The result has left LB taxpayers with the recklessly thin per capita police level visible on the chart here.

It's been nearly two years since wrote the following:

(Jan. 5, 2017, 4:10 p.m.) -- Overnight shortly before midnight (Jan 4 into Jan. 5), a number of Wrigley residents say they heard gunfire (again), reported it to police (again) and wrote about it on Facebook (again). Some examples:

[Facebook text]

  • Gunshots? I'm on Hill and Magnolia.
  • Heard them too!! A lot actually I'm in mag and 21st.
  • 20th and Chestnut shots fired 7x (listening to police scanner).
  • Yep I knew it.
  • Sounded like that to me.
  • I don't hear the cops. Oh well.
  • Still no sign of cops.. where is the helicopter when you need one!! So scary.
  • I heard them too I heard about five or six gunshots and then there was silence and then one more shot, almost like it was the coup de grace.
  • There goes a siren ??
  • I hope everything's ok and no one is seriously injured.. well hello 2017 ??...
  • asked LBPD about this. [An LBPD PIO told us] LBPD received a call of shots heard in the area of the 1900 block of Chestnut Ave.
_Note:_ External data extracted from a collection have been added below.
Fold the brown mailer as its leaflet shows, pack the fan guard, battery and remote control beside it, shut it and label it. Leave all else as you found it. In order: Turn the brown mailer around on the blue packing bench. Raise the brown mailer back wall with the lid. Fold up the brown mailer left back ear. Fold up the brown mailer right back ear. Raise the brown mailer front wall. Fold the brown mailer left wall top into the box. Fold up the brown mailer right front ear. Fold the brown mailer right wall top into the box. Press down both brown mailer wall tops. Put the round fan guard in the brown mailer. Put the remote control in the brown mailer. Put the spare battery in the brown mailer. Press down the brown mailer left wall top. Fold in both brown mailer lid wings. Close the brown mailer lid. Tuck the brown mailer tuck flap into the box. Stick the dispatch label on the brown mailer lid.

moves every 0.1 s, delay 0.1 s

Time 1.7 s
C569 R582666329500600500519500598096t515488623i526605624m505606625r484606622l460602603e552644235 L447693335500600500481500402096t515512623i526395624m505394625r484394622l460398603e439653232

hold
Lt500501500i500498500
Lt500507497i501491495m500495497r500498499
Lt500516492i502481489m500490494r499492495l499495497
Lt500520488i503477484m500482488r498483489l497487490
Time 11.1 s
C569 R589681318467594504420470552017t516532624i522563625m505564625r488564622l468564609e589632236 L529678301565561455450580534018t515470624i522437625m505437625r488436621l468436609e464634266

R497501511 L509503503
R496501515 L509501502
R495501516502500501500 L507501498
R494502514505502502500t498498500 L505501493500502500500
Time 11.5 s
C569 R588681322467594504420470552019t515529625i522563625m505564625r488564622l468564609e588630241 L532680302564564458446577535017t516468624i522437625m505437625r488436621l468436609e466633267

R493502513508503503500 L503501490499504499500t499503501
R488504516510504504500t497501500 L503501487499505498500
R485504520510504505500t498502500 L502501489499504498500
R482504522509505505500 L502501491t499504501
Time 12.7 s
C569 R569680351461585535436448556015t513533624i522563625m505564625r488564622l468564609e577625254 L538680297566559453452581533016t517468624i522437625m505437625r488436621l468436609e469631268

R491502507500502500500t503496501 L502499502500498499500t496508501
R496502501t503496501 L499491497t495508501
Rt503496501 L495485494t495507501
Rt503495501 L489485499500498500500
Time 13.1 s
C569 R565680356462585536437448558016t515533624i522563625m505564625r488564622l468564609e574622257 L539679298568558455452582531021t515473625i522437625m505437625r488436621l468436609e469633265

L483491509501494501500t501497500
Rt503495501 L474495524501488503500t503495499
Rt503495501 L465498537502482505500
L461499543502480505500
Officers responded and weren't able to locate any evidence of a shooting.

    We're quite sure that's all true...but we also presume that Wrigley residents didn't hallucinate the gunfire. As a result, we assume the shooter(s) likely remains on the street and he can repeat last night's gunfire in the coming days and weeks. ...For this, the Long Beach City Council arguably deserves a share of responsibility for voting in 2012 to erase funding for gunfire location technology that a number of other cities use and LB's Council voted to fund in 2011.

    Within seconds of shots fired, police in cities including San Francisco, Oakland, Chicago and Kansas City see the type of thing displayed below...and the ShotSpotter system can tell the difference between gunfire and fireworks.

    Image source:

    In contrast, Long Beach continues to rely on a primitive method basically unchanged from the previous century. A resident(s) must pick up the phone, call LBPD, report what he/she thinks is gunfire, guesses from where it came, and officers are dispatched to the area to try and find a victim(s), damaged property or bullet casings.

    Why is this happening in Long Beach whose politicians claim to be technologically innovative?

    Amnesia File: ShotSpotter

    On October 4, 2011, the City Council adopted an item by then-Councilman Robert Garcia (joined by Councilmembers O'Donnell, DeLong and Andrews) that allocated oil revenue to fund items including [Oct. 2011 agendizing memo text] "ShotSpotter System: $350,000. The ShotSpotter gunshot detection system would be a valuable tool to assist the Police Department in responding to gun incidents and other types of crime."

    However Long Beach PD never deployed the gunfire location system. Instead, a little over a year later on November 13, 2012, Garcia joined in a 7-0 Council vote (Andrews exited early, DeLong absent for entire meeting) to erase budgeted funding for gunfire location technology.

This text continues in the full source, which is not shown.